Tuesday, December 6, 2011

Innagural Winter Short Stories Festival 8:27

Father Frost a Russian Fairy Tale:
Fairy Tales are dark things.  They tell us of a subteranean darkness.  This story is similar to the little match girl, in that it shows the need to protect youth from the adult mean world.


Deserted by her father, the poor girl sat down under a fir-tree at the edge of the forest and began to weep silently. Suddenly she heard a faint sound: it was King Frost springing from tree to tree, and cracking his fingers as he went. At length he reached the fir-tree beneath which she was sitting, and with a crisp crackling sound he alighted beside her, and looked at her lovely face.

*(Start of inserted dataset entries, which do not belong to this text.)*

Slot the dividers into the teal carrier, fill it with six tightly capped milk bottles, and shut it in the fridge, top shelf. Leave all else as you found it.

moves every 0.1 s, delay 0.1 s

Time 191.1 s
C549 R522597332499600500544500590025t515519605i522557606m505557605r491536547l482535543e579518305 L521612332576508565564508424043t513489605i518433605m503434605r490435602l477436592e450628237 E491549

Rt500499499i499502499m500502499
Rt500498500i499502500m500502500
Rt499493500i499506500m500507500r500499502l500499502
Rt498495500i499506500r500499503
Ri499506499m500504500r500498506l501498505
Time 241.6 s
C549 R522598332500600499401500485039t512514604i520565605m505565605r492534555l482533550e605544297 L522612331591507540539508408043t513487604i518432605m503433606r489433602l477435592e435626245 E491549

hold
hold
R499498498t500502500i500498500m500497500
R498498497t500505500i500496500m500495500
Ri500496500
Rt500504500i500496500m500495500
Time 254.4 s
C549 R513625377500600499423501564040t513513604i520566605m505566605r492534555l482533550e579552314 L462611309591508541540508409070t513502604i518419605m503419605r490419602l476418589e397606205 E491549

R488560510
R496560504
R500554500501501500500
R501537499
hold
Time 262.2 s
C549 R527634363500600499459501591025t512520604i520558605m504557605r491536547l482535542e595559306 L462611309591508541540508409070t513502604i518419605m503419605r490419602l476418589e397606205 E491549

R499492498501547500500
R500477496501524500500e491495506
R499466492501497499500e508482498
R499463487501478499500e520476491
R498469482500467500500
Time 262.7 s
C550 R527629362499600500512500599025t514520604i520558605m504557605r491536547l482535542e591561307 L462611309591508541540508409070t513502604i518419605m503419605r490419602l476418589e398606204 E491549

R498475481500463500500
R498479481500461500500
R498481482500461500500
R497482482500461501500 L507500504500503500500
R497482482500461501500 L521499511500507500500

I was listening to the Schnitt-Show yesterday, and he was talking about a teacher who told her elementary class that Santa was not real.   This is not her job.  Her job is to allow the children to be formed by their parents, and allow these parents to celebrate the miracle of St. Nick.  A teacher should protect her students from the cynical adult world.  The only cure from the icing of ones heart is to embrace the myth.  The Father Frost story ends with a warning about what happens when adults keep the warmth of home away from their children.
"At that moment the door flew open, and she rushed out to meet her daughter, and as she took her frozen body in her arms she too was chilled to death."